I just don't know enough about what hormones do, and I don't want to derail this thread with my Hormone questions..

Laura Robison
09-13-09, 12:02 AM
Micronized progesterone is good as a crutch but it's crap. it lasts like 4 hours total and it is gone. You need tot take it at least twice a day, even the 200mg for it to wrok well enough to stop problems. Progesterone gets eaten WAY faster than any other hormone. The injectable progesterone only last 2-3 days, but works much better. If I have a problem one 50mg shot of progesterone will stop it cold within a few hours. The problem with that is you get to take a shot every few days. Progestins are similar in function, and they work much longer and are orally active. However, they are usually a modified testosterone molecule and have other side effects as well including masculinization and mood swings and they can interefere with hormone levels as well as they can bind to androgen recptors due to their similarity to testosterone. You just have to try and see what works for you. I suggest avoiding provera at all costs. I've had serous problems on it before.

I have read about a progestin called Dydrogesterone. The brand name is Duphaston and is manufactured by Solvay Pharmaceuticals.
It's supposed to have no masculinizing effects.
http://en.wikipedia.org/wiki/Dydrogesterone

Here is what Wikipedia has to say:

"Unlike other synthetic progestogens, dydrogesterone is not chemically related to testosterone. Its low affinity for the androgen receptor explains why it has no unwanted androgenic or anti-androgenic effects even at high doses and after prolonged treatment:

no virilisation (acne, voice changes, hirsutism) of the adult female
no virilising effects on the genital tract of the female foetus
no effect on the fertility of the offspring.

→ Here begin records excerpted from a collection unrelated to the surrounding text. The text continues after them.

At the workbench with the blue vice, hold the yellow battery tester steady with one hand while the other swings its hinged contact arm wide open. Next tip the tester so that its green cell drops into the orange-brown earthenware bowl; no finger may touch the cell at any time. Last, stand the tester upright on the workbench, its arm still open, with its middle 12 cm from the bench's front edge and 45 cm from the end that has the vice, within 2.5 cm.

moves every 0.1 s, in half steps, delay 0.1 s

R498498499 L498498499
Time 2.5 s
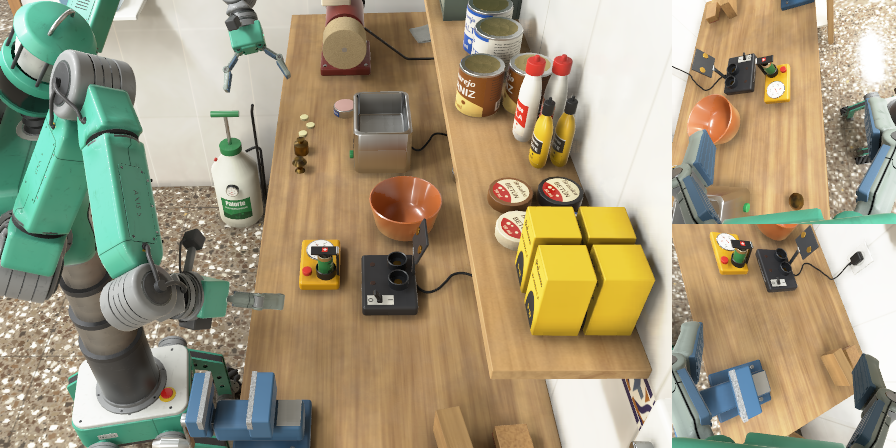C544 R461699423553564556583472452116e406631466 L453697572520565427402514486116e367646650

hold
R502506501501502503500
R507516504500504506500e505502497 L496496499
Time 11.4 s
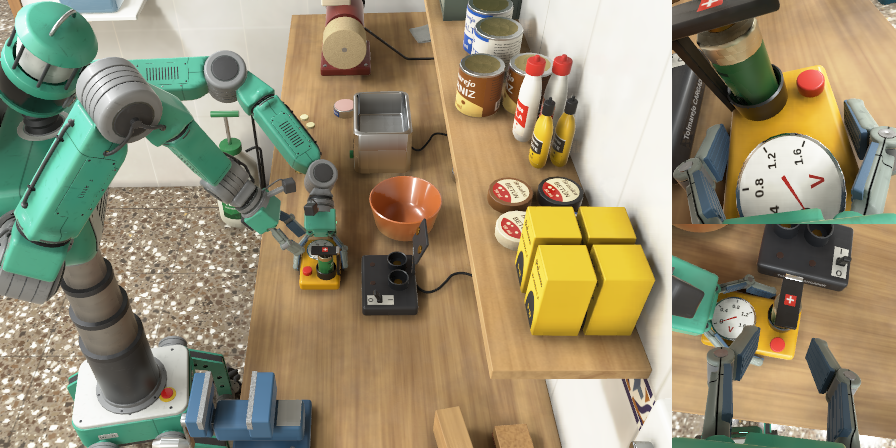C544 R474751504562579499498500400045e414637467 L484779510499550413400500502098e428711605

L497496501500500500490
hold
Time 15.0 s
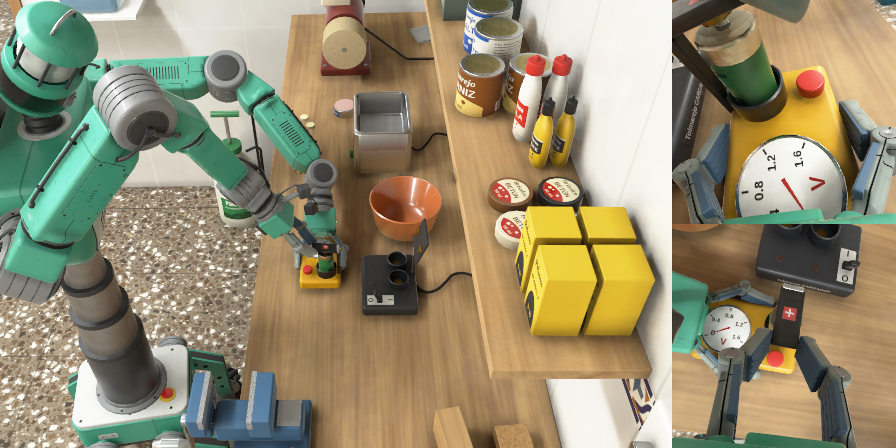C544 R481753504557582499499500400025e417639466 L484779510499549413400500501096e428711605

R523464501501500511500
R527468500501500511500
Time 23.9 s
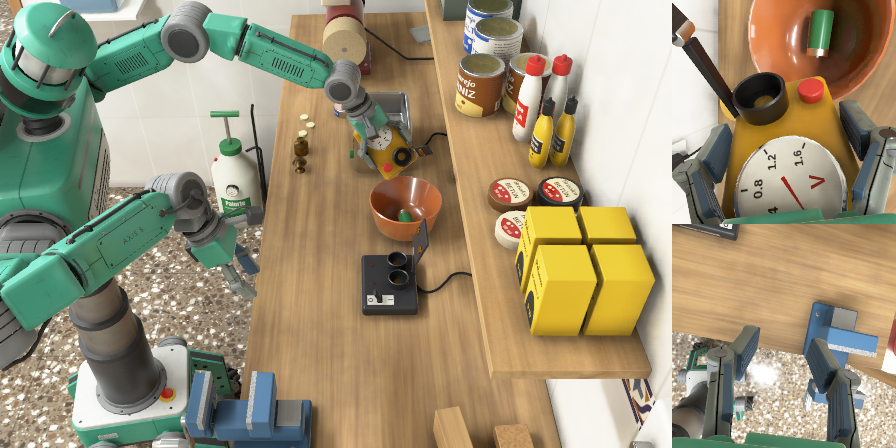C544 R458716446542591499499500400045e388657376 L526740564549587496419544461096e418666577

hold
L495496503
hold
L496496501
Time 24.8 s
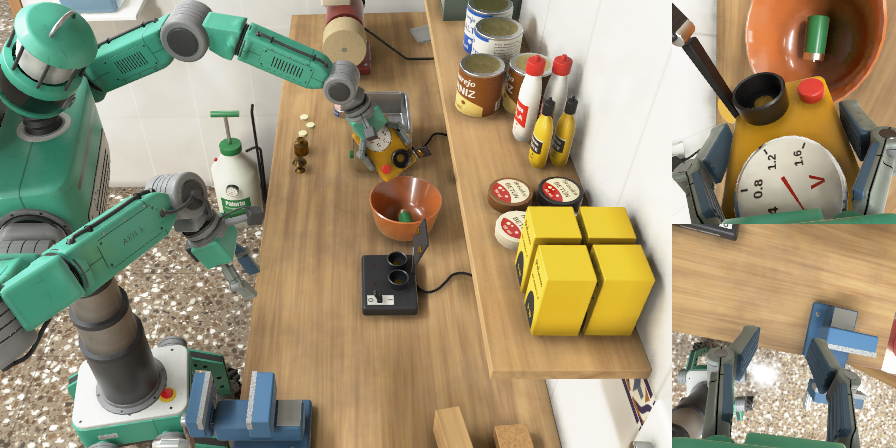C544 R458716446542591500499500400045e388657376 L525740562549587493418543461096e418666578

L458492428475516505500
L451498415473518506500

Dydrogesterone is not converted into oestrogen, and has no adverse oestrogenic effects on fertility or sexual development."

karmanuance
09-13-09, 12:05 AM
Doctors have been indoctrinated.. They are the absolute. If you raise any doubts they just look at you and call you a freak. You need to be normalized. F* U doc's. Sorry no offense, just internal voice speaking


Laura, becarefull ok, Doctors are not so good at listening and your choice of providing an earfull can actually hurt your own treatment.

Many doctors are easily offended when they can not or will not provide answers even when they know them.